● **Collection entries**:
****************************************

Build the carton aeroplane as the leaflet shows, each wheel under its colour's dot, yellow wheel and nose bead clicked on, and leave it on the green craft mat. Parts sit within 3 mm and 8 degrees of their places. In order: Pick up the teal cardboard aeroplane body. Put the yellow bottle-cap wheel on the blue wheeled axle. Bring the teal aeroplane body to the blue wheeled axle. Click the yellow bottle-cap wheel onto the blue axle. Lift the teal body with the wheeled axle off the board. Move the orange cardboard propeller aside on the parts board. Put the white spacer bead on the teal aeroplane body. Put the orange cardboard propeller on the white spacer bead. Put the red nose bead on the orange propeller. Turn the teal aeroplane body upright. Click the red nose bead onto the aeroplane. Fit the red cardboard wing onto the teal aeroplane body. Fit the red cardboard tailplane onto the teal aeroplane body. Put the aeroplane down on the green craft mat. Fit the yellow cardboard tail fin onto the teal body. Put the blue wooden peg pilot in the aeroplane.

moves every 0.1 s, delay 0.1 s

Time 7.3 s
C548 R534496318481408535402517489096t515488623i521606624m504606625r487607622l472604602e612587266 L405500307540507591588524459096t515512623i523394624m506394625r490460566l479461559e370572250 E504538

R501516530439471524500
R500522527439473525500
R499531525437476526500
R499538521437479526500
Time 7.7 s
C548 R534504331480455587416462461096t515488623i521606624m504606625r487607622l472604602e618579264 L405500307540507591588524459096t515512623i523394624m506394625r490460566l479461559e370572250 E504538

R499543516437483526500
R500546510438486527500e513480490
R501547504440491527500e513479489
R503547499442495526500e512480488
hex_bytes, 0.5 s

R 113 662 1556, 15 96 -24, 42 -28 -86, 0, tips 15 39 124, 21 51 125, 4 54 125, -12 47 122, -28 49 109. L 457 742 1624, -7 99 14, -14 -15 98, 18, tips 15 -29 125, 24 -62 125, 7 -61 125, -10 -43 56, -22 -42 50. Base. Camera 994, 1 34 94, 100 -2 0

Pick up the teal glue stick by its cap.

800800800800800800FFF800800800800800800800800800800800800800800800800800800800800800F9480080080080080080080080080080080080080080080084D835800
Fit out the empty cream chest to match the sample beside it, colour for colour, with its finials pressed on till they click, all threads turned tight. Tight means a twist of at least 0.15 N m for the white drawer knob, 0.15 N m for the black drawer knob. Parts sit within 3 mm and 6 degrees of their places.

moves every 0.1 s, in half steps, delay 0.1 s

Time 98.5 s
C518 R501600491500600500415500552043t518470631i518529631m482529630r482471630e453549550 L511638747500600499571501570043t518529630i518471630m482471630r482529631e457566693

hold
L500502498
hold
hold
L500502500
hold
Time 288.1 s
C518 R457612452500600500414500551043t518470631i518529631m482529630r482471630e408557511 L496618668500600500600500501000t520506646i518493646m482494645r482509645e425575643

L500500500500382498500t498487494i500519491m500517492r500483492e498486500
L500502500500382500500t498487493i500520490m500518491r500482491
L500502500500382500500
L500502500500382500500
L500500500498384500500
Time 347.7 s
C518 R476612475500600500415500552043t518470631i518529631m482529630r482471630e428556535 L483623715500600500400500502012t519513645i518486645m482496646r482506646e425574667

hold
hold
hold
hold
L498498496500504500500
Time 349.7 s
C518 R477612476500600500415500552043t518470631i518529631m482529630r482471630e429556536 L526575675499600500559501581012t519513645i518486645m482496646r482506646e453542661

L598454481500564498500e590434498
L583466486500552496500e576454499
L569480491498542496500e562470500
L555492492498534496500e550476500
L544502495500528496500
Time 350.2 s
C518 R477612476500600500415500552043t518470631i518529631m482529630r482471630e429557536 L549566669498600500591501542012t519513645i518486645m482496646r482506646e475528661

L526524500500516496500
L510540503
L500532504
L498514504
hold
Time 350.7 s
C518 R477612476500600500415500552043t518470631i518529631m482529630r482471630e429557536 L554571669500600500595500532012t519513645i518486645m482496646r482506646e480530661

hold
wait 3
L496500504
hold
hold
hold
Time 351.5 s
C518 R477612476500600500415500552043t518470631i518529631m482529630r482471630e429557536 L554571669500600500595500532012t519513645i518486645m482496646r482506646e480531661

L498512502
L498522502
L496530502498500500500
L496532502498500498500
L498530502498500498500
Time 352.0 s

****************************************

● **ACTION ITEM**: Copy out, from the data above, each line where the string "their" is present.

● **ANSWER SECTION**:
Build the carton aeroplane as the leaflet shows, each wheel under its colour's dot, yellow wheel and nose bead clicked on, and leave it on the green craft mat. Parts sit within 3 mm and 8 degrees of their places. In order: Pick up the teal cardboard aeroplane body. Put the yellow bottle-cap wheel on the blue wheeled axle. Bring the teal aeroplane body to the blue wheeled axle. Click the yellow bottle-cap wheel onto the blue axle. Lift the teal body with the wheeled axle off the board. Move the orange cardboard propeller aside on the parts board. Put the white spacer bead on the teal aeroplane body. Put the orange cardboard propeller on the white spacer bead. Put the red nose bead on the orange propeller. Turn the teal aeroplane body upright. Click the red nose bead onto the aeroplane. Fit the red cardboard wing onto the teal aeroplane body. Fit the red cardboard tailplane onto the teal aeroplane body. Put the aeroplane down on the green craft mat. Fit the yellow cardboard tail fin onto the teal body. Put the blue wooden peg pilot in the aeroplane.
Fit out the empty cream chest to match the sample beside it, colour for colour, with its finials pressed on till they click, all threads turned tight. Tight means a twist of at least 0.15 N m for the white drawer knob, 0.15 N m for the black drawer knob. Parts sit within 3 mm and 6 degrees of their places.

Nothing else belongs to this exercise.